STRATHDON BLUE
MILK
Pasteurised Cows Milk
RENNET
Traditional Animal Rennet
MADE BY
Ruaraidh Stone
REGION
Tain, Ross-shire
SEASON
All year round
APPEARANCE & RIND
Sticky blue-green millstone shaped cheeses with a
wrinkled rind. The interior is a whitish-cream with distinct lines of blueing.
FLAVOUR & TEXTURE
When ripe, this cheese has a soft, yielding texture more like a continental blue than a Stilton. The flavours are milky and savoury – sometimes quite salty – alleviated by the blue.
Until recently, Ruaridh (pronounced Rory)’s family were best known for a simple, traditional Caboc allegedly made from a recipe of family ancestor Mariota de Ile, daughter of The MacDonald, Lord of the Isles.
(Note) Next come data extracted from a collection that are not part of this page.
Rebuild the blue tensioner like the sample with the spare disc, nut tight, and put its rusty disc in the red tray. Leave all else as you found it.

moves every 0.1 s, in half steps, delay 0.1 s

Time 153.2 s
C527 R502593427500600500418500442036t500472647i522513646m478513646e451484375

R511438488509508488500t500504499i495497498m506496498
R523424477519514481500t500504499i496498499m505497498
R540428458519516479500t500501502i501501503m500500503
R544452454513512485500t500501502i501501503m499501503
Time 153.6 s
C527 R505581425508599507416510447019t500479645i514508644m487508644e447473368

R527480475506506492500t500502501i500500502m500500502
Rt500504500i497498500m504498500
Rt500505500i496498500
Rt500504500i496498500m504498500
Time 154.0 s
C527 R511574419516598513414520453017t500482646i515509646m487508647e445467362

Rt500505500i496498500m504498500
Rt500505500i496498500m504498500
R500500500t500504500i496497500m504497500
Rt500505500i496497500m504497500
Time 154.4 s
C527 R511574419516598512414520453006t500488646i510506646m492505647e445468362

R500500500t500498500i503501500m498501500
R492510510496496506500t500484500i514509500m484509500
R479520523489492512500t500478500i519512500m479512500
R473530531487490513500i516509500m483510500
In the past 3 or 4 years however, in his converted brewery by the sea (now a cheese dairy), he's begun making a blue cheese he calls Strathdon Blue.
Milk is bought from a local six-herd cooperative, which includes one herd of Ayrshires and the rest are Holstein-Friesians. Ayrshires are a traditional Scottish dairy breed and reputedly produce excellent milk for cheesemaking and Ruaraidh believes that this adds a touch or richness to the cheese.
The recipe is still in progress as Ruaraidh likes to experiment. He has changed rennet and ways of salting, to name but two things, and the cheese has developed over the couple of years in which we’ve sold it from a crumbly cheese to one that is rich, full and creamy.